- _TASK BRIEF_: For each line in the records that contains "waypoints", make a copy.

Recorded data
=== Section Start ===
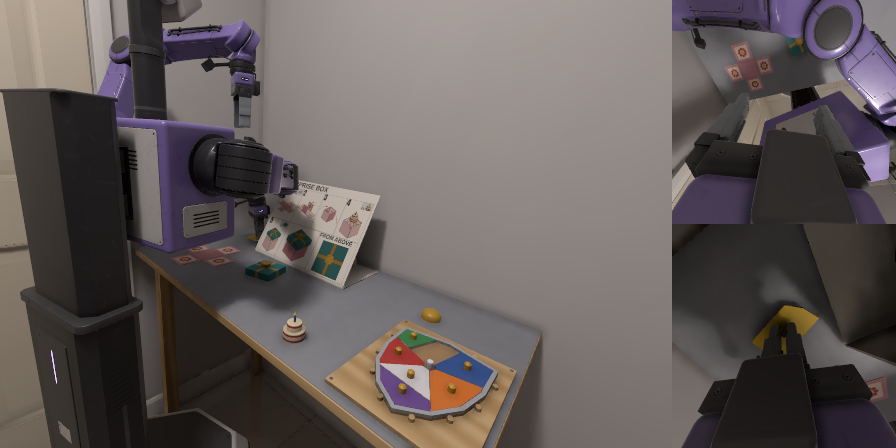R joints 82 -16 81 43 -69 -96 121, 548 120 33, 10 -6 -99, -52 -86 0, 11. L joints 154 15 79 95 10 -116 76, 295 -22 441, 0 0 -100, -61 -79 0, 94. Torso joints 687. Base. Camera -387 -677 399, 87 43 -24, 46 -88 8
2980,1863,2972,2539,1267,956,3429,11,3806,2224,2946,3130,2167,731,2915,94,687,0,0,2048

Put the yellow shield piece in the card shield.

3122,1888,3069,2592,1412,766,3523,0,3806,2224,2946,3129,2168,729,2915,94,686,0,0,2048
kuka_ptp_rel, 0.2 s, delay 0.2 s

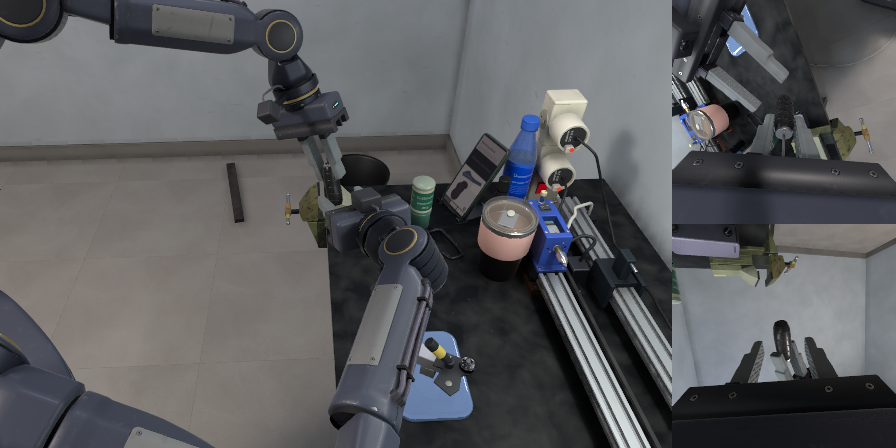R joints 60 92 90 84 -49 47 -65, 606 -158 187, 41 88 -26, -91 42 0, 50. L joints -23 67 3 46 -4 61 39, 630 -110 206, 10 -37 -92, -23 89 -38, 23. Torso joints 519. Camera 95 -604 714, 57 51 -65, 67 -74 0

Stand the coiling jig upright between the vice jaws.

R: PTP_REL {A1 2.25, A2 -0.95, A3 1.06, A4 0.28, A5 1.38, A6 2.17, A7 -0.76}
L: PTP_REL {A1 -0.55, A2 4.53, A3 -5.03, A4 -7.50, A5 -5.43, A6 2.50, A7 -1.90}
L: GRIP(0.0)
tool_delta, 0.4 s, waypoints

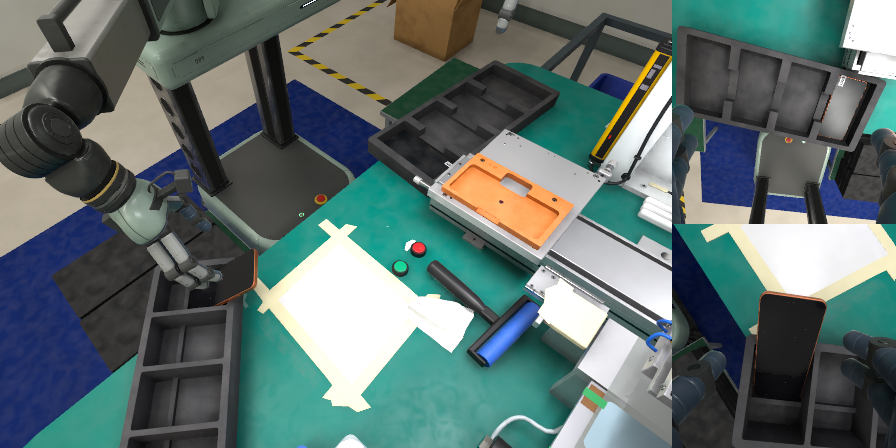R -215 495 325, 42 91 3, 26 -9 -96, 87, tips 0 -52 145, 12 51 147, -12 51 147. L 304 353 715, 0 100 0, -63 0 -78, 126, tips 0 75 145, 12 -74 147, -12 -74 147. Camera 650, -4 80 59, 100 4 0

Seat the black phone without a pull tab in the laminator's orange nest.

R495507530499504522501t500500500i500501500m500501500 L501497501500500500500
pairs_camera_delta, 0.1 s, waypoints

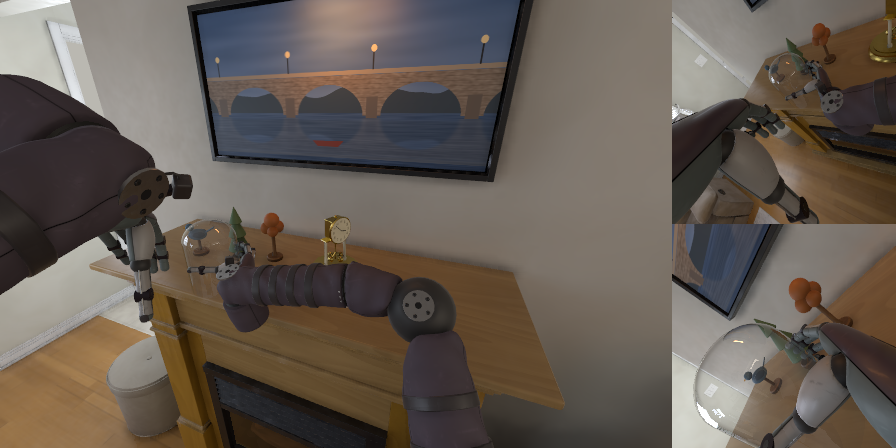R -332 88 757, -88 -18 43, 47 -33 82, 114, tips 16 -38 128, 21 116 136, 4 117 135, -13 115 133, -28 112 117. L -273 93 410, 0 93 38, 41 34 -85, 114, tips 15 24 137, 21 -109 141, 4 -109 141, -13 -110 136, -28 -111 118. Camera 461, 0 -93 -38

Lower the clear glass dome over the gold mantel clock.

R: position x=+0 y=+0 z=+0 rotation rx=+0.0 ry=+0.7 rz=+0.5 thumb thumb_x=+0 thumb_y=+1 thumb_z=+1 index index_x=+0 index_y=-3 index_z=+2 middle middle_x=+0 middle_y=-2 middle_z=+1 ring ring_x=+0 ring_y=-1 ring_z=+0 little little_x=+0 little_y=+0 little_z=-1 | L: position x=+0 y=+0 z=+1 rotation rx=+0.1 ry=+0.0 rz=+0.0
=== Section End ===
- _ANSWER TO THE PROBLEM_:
tool_delta, 0.4 s, waypoints
pairs_camera_delta, 0.1 s, waypoints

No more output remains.